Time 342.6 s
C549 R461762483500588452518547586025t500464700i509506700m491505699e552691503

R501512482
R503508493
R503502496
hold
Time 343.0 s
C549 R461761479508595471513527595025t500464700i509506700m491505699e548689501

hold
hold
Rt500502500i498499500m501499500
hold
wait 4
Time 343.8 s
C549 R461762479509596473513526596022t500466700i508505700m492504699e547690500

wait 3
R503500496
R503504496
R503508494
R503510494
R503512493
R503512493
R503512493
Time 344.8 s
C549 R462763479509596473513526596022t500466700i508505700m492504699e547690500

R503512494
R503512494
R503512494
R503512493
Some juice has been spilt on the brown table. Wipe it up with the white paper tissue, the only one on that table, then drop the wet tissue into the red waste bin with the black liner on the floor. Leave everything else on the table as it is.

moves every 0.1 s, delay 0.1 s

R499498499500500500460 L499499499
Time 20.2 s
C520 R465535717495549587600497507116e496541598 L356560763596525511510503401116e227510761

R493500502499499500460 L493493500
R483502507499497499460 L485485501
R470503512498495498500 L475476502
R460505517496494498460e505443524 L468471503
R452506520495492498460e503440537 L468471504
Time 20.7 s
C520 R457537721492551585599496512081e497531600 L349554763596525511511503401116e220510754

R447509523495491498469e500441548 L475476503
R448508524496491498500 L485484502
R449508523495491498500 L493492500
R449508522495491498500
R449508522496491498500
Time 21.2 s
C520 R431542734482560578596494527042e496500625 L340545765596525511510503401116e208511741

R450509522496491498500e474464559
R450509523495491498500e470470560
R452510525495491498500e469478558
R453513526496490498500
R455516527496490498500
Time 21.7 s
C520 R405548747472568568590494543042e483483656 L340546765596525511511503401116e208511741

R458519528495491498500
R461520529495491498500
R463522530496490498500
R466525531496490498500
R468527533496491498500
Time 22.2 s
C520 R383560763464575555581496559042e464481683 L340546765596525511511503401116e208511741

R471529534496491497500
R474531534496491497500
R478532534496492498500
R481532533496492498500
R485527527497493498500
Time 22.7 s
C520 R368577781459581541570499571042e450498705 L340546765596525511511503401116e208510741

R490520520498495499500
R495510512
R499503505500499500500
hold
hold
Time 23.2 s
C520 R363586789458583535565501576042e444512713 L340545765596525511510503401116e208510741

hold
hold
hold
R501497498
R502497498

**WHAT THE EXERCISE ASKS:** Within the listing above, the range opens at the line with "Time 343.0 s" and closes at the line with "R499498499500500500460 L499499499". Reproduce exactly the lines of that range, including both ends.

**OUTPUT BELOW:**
Time 343.0 s
C549 R461761479508595471513527595025t500464700i509506700m491505699e548689501

hold
hold
Rt500502500i498499500m501499500
hold
wait 4
Time 343.8 s
C549 R461762479509596473513526596022t500466700i508505700m492504699e547690500

wait 3
R503500496
R503504496
R503508494
R503510494
R503512493
R503512493
R503512493
Time 344.8 s
C549 R462763479509596473513526596022t500466700i508505700m492504699e547690500

R503512494
R503512494
R503512494
R503512493
Some juice has been spilt on the brown table. Wipe it up with the white paper tissue, the only one on that table, then drop the wet tissue into the red waste bin with the black liner on the floor. Leave everything else on the table as it is.

moves every 0.1 s, delay 0.1 s

R499498499500500500460 L499499499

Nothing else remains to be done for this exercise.